The two extensive sources of finance available to a business Undertakings are internal sources and external sources. The most important external sources of funds are shareholders' funds (Owners Residue) and loan funds (creditor ship security).
Equity capital represents ownership
The rights of equity shareholders consist of:
(1) ?Right to residual income,
(2) Right to control,
(3) ?Pre-emptive right to purchase additional equity shares issued by the firm, and
(4) ?Residual claim over assets in the event of liquidation.
When a company is formed, it first issues equity shares to the promoters in addition to the select group of investors. At the same time as the company grows, it may rely on the following methods of raising equity capital:
?(i)Initial public offering seasoned offering,
?(ii)Rights issue,
(iii)Private placement and preferential allotment.
The opening public offering of equity shares of a company, which is followed by a listing of its shares on the market, is called an initial public offering (IPO). A public issue by a listed company is called a seasoned offering. A rights issue involves selling securities in the primary market by issuing rights to the Jim Brown Throwback Brown Jersey existing shareholders. Private placement and preferential allotment sale of securities to a limited number of sophisticated investors such as financial institutions, mutual funds, venture capital funds, banks and so on.

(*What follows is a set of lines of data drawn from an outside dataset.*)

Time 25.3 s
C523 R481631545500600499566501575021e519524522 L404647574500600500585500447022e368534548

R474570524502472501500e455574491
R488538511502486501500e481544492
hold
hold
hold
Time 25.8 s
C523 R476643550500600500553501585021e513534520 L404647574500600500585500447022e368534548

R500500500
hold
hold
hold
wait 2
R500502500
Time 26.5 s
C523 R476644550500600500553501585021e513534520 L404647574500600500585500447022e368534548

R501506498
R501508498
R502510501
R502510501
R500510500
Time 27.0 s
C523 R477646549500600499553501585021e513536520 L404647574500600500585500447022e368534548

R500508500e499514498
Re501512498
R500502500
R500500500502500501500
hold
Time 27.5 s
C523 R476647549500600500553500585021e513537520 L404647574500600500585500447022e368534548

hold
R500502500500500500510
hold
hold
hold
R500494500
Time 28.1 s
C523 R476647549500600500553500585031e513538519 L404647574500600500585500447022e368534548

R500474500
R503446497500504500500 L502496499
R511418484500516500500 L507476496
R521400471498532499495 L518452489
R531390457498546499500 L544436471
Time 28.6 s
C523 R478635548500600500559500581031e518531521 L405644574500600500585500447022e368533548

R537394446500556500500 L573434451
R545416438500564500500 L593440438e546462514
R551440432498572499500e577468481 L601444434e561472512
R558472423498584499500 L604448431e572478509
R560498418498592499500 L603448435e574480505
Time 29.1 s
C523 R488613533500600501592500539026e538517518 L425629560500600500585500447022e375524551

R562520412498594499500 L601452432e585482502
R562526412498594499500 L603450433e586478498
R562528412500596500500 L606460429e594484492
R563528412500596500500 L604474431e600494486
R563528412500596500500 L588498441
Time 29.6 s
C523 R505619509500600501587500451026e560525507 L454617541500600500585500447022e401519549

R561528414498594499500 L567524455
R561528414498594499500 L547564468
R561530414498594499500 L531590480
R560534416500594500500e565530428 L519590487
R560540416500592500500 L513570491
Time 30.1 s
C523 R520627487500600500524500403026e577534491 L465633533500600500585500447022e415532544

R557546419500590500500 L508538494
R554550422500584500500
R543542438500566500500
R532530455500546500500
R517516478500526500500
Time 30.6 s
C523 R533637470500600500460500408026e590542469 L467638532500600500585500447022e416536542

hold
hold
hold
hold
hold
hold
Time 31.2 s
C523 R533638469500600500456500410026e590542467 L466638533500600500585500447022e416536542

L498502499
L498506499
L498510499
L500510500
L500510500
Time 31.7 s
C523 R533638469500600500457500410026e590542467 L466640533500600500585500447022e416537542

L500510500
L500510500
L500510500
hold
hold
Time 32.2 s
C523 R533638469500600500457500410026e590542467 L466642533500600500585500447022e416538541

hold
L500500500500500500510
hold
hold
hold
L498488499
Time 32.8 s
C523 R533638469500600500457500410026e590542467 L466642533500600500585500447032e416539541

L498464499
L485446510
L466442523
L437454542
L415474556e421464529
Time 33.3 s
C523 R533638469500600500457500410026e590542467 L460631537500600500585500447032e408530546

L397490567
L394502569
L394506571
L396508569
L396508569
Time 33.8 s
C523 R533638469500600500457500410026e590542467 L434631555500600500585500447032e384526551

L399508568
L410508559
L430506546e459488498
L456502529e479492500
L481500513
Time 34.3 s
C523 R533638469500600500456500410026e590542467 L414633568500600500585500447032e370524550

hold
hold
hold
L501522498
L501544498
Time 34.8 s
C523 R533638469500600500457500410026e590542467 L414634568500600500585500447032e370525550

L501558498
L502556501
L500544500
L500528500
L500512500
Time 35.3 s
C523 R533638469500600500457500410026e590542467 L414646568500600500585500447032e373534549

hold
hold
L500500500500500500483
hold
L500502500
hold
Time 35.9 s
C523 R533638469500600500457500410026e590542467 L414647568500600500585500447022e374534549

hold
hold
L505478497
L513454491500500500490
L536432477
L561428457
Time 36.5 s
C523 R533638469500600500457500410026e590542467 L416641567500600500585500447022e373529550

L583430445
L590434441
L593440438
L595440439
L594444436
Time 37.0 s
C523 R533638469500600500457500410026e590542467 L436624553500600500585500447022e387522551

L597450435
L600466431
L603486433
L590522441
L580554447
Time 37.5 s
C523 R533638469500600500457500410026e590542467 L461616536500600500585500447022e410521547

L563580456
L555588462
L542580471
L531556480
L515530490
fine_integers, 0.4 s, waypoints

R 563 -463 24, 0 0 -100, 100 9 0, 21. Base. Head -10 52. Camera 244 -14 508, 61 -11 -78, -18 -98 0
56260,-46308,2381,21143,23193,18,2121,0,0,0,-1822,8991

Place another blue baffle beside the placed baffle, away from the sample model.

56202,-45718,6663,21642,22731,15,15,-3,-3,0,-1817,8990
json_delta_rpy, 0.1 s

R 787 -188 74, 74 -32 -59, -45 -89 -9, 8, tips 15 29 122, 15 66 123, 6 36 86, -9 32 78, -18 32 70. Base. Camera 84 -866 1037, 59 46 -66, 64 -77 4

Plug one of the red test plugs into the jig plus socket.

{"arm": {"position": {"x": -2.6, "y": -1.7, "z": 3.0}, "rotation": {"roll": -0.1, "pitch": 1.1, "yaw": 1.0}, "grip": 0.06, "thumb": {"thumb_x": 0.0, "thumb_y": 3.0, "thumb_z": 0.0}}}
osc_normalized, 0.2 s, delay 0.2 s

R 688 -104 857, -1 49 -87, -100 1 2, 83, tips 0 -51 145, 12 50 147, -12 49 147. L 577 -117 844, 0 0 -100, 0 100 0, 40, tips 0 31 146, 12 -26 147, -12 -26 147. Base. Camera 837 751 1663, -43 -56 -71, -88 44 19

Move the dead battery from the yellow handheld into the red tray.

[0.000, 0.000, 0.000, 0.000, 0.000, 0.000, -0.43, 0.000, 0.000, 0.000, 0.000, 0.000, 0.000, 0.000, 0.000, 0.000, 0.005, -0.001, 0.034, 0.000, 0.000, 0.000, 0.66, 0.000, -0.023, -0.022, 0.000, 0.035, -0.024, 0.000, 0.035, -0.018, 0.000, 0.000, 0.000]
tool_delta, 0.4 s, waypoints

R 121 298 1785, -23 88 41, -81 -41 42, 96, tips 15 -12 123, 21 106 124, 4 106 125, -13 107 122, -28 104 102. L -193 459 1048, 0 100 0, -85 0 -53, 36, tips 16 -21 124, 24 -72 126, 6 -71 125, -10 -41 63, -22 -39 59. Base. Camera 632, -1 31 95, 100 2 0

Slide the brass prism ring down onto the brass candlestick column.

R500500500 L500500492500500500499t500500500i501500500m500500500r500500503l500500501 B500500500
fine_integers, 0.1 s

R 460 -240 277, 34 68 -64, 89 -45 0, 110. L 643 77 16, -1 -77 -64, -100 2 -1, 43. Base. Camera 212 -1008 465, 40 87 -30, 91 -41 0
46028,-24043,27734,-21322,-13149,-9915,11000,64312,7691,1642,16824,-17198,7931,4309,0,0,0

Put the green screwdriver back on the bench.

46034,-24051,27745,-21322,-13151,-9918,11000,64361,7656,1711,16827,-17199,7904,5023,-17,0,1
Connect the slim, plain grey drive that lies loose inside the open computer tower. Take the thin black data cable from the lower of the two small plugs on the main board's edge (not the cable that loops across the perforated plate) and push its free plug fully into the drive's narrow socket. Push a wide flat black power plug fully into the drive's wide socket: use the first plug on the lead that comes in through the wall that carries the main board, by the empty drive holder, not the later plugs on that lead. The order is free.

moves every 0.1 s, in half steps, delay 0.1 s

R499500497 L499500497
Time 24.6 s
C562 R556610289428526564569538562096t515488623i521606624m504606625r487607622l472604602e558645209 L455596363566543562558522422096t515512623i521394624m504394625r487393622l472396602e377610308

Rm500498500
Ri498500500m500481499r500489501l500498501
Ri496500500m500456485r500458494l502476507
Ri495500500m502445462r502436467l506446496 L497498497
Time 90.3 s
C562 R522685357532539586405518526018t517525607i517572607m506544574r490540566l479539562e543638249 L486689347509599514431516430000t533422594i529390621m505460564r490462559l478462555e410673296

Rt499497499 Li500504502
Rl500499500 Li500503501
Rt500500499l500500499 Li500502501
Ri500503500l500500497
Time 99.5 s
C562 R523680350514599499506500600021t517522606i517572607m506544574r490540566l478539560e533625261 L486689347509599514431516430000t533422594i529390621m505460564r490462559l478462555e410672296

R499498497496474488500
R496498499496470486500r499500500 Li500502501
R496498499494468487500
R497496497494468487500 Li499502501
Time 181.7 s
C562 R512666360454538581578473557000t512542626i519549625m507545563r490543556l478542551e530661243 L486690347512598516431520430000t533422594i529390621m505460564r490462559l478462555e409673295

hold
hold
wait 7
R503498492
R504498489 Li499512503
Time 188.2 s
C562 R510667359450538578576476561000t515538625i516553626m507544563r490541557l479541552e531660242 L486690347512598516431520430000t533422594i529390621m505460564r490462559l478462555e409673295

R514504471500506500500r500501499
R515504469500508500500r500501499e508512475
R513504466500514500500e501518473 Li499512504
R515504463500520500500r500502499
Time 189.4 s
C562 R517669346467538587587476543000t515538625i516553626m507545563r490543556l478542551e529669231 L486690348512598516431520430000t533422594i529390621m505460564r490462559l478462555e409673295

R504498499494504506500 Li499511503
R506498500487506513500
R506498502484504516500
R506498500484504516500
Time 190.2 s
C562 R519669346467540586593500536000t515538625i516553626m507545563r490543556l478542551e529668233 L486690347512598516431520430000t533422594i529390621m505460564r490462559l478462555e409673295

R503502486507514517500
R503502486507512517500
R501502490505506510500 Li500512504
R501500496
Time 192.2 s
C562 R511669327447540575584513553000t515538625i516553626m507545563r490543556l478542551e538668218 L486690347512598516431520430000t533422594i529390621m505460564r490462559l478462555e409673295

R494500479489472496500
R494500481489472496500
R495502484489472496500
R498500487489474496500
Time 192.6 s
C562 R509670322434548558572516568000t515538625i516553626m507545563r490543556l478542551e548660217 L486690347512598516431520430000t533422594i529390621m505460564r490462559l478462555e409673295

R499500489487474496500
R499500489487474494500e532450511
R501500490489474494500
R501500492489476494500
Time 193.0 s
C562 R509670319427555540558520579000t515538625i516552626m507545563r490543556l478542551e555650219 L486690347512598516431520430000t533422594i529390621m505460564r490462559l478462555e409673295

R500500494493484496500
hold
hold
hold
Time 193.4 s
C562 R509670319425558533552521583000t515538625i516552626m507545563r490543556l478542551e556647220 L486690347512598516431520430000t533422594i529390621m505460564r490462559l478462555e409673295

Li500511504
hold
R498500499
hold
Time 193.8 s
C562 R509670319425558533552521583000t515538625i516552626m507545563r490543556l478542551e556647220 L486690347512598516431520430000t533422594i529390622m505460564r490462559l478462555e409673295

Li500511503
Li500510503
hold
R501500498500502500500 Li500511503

Preference capital represents a mixture form of financing ― it takes some characteristics of equity and a few features of debentures.
For large firms debentures are a viable alternative to Jim Brown Throwback Brown Jersey term loans. Debentures are instruments for raising debt finance Debentures often provide more flexibility than term loans and they offer greater choice with respect to maturity, interest rate, security, repayment and special features.